Hanhua Financial to kick-off IPO roadshow

The Chinese microfinance group aims to raise up to $400 million in an initial public offering in Hong Kong but it may not be an easy sell.
Storm clouds ahead? The IPO may prove a difficult sell with many wary about investing in Chinese financials.
Storm clouds ahead? The IPO may prove a difficult sell with many wary about investing in Chinese financials.

The pre-marketing has started for the Hong Kong initial public offering of Hanhua Financial Holding, a Chinese microfinance company that aims to raise up to $400 million.

According to the term sheet, there will be 988 million H-shares on offer, with 148.2 million on greenshoe. The international roadshow will start on Monday, with the listing scheduled for March 10.

Hanhua Financial will use roughly 70% of the proceeds from the IPO for micro and small loans, 20% towards its credit guarantee business, and the remaining 10% to develop and offer new products and services, the term sheet said.
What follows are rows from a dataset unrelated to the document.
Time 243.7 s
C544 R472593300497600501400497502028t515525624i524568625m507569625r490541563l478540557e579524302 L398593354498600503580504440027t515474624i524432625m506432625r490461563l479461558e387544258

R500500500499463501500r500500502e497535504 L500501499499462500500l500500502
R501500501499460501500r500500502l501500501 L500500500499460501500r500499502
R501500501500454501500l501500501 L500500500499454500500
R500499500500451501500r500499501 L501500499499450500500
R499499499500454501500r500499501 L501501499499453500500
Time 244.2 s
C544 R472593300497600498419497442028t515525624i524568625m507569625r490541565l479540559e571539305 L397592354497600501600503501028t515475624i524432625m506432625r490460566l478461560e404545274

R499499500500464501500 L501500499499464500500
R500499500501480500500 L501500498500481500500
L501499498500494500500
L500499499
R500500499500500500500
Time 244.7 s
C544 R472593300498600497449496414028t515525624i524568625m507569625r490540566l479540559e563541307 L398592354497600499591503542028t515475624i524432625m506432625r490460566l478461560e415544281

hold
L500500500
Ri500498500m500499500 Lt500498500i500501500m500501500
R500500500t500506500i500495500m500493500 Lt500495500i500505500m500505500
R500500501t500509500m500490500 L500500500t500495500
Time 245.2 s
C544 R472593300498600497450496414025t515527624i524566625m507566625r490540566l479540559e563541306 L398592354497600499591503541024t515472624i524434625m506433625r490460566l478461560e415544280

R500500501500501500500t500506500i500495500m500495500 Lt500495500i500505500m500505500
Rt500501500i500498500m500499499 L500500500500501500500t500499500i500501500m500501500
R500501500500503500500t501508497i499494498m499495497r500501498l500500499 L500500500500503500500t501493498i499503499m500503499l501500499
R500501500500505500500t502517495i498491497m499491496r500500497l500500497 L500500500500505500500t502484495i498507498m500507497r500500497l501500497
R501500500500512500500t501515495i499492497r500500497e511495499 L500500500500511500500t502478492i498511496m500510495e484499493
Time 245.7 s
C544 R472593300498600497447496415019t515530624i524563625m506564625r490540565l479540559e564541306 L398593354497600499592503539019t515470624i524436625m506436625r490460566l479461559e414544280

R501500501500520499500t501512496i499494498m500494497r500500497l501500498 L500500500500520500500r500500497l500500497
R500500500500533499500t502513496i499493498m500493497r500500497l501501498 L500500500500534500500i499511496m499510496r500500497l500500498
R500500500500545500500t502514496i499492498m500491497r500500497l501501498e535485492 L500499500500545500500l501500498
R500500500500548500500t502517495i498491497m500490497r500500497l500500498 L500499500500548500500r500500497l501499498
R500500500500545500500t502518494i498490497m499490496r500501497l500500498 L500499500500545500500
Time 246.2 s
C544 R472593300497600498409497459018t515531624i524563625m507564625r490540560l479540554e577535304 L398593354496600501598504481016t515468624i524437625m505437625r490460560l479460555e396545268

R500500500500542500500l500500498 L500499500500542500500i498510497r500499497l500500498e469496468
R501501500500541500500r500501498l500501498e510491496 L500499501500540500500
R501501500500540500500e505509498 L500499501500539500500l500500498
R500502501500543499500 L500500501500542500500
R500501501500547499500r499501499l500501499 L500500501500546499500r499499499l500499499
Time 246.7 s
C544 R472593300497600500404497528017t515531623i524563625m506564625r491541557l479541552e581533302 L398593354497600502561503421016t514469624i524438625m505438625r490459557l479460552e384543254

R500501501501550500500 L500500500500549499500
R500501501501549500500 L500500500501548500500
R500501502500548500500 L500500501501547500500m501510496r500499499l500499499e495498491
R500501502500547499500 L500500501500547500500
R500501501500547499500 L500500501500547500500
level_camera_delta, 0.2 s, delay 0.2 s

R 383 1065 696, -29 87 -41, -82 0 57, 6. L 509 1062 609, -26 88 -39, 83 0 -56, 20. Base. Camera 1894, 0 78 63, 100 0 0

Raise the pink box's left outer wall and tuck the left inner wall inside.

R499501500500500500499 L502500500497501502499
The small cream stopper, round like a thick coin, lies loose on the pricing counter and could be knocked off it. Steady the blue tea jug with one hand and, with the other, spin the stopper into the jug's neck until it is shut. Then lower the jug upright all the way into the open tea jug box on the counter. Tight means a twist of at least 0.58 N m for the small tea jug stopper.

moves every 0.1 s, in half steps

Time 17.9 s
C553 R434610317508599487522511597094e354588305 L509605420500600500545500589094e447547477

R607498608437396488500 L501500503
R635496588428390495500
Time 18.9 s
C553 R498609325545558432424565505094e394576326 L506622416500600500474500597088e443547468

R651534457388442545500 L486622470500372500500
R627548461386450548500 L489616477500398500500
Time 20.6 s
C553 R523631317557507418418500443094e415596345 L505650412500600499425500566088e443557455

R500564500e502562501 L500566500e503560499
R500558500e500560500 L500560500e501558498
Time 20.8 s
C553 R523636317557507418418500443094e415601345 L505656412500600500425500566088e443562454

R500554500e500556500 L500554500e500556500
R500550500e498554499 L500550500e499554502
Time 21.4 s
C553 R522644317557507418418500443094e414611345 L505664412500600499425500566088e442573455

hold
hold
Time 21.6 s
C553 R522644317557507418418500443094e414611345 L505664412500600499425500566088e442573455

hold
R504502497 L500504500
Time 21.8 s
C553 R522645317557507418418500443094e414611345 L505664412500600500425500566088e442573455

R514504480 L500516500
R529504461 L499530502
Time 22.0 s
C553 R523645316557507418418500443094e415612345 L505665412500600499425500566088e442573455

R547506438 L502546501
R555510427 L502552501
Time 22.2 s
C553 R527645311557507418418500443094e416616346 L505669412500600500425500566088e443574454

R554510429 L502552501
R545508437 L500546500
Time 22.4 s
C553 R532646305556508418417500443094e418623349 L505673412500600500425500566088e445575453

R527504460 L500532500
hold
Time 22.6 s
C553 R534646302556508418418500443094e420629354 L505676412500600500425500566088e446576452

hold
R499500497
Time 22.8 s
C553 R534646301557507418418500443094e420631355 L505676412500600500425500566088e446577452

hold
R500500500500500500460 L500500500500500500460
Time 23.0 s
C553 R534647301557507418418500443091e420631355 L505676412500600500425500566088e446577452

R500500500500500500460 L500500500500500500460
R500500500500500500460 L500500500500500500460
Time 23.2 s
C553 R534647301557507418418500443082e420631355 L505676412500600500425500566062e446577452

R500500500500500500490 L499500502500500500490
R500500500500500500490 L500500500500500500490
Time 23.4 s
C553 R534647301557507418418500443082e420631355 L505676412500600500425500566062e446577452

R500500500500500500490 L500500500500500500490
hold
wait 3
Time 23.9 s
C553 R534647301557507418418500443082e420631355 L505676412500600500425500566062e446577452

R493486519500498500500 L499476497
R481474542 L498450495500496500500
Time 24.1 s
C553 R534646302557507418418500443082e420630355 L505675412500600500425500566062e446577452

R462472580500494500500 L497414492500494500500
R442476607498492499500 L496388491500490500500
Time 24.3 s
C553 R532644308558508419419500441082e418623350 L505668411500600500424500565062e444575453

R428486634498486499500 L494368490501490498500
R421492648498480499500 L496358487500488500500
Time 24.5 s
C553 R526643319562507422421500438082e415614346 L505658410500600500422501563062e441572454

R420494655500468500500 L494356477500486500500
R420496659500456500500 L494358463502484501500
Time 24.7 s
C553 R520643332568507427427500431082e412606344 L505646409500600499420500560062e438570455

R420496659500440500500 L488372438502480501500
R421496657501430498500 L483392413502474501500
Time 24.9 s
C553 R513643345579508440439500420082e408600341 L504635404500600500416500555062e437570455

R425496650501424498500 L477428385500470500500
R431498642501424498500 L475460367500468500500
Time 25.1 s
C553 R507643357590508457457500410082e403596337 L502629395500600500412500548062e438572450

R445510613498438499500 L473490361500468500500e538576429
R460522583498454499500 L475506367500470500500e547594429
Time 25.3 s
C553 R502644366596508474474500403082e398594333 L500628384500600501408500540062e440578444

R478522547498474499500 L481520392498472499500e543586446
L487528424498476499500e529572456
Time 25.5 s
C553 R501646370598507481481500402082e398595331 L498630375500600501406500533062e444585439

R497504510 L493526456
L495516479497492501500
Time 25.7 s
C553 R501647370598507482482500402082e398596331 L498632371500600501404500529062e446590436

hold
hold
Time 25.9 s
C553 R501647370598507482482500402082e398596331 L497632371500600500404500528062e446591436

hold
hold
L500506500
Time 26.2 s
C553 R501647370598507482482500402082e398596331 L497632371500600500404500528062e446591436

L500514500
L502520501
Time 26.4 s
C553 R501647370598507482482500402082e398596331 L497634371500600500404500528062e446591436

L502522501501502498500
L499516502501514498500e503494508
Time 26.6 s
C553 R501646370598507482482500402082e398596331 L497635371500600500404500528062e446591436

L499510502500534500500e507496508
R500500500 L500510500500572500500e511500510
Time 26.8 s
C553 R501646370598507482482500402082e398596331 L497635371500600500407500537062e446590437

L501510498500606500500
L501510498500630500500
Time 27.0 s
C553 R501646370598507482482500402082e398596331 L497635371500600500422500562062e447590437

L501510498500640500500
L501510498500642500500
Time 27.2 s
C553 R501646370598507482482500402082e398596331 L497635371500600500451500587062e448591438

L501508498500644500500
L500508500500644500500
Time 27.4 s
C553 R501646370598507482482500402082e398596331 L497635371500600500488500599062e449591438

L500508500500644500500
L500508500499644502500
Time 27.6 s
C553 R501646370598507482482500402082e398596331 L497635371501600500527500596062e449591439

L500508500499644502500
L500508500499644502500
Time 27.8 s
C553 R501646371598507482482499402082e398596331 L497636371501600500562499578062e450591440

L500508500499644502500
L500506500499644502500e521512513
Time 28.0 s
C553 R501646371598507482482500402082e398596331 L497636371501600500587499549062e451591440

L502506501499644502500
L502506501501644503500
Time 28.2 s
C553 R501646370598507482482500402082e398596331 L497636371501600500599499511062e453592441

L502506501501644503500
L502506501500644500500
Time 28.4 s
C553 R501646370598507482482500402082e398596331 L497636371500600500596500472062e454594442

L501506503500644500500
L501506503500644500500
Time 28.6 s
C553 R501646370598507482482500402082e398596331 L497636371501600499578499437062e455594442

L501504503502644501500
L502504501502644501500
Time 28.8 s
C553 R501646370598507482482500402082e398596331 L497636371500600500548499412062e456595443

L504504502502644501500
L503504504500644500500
However, it may prove a difficult sell. Many remain wary about investing in Chinese equities, financials in particular. Bears question the sustainability of continued post-financial crisis growth on the mainland, which has been underpinned by easy credit.

In addition to financials, hedge funds say the short-selling opportunities include property and materials-related stocks. Some bankers are convinced the country is spiralling towards a credit crisis.

“Banking is not popular – there are issues around trust in China,” one equity executive at a US-based bank said recently in Hong Kong.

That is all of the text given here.